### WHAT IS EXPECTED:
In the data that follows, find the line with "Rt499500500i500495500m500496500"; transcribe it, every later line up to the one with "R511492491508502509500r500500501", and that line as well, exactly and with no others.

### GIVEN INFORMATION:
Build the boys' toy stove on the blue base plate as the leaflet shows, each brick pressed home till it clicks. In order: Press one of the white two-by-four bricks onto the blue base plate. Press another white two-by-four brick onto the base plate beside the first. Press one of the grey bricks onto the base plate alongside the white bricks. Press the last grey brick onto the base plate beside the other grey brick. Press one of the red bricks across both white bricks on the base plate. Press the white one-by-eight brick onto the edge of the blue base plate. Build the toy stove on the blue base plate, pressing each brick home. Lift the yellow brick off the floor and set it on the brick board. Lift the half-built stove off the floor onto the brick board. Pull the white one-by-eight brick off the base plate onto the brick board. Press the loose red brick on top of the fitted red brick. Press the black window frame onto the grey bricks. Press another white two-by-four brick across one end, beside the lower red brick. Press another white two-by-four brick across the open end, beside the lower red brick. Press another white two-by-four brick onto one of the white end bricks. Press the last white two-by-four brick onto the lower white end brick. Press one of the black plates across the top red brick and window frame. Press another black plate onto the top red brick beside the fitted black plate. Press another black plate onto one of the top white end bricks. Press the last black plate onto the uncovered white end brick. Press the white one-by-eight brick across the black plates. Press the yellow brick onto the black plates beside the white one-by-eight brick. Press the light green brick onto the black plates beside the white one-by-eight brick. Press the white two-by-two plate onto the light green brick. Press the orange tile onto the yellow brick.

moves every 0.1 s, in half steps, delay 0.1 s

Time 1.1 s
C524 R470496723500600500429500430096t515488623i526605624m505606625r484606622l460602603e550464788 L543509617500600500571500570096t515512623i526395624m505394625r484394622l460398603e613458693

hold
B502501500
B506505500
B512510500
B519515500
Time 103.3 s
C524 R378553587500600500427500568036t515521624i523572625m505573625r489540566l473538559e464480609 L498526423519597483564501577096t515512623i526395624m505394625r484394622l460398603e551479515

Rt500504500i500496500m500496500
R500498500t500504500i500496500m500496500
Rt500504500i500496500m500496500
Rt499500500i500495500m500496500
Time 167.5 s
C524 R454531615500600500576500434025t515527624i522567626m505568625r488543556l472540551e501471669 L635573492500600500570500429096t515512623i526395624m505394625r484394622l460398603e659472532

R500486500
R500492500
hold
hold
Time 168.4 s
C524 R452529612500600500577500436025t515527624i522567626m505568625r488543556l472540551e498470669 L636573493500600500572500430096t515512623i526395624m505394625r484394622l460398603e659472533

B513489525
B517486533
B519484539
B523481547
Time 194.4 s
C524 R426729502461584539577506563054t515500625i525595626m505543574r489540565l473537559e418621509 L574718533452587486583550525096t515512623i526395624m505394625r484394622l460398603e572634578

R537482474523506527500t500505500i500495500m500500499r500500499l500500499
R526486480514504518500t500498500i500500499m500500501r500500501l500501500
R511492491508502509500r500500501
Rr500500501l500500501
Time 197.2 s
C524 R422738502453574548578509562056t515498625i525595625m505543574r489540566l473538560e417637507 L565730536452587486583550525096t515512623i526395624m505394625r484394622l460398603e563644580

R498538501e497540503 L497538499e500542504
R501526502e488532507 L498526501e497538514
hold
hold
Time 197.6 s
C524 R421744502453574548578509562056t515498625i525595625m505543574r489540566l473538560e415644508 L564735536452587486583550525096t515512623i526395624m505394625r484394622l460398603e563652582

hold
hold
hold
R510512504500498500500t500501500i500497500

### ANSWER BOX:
Rt499500500i500495500m500496500
Time 167.5 s
C524 R454531615500600500576500434025t515527624i522567626m505568625r488543556l472540551e501471669 L635573492500600500570500429096t515512623i526395624m505394625r484394622l460398603e659472532

R500486500
R500492500
hold
hold
Time 168.4 s
C524 R452529612500600500577500436025t515527624i522567626m505568625r488543556l472540551e498470669 L636573493500600500572500430096t515512623i526395624m505394625r484394622l460398603e659472533

B513489525
B517486533
B519484539
B523481547
Time 194.4 s
C524 R426729502461584539577506563054t515500625i525595626m505543574r489540565l473537559e418621509 L574718533452587486583550525096t515512623i526395624m505394625r484394622l460398603e572634578

R537482474523506527500t500505500i500495500m500500499r500500499l500500499
R526486480514504518500t500498500i500500499m500500501r500500501l500501500
R511492491508502509500r500500501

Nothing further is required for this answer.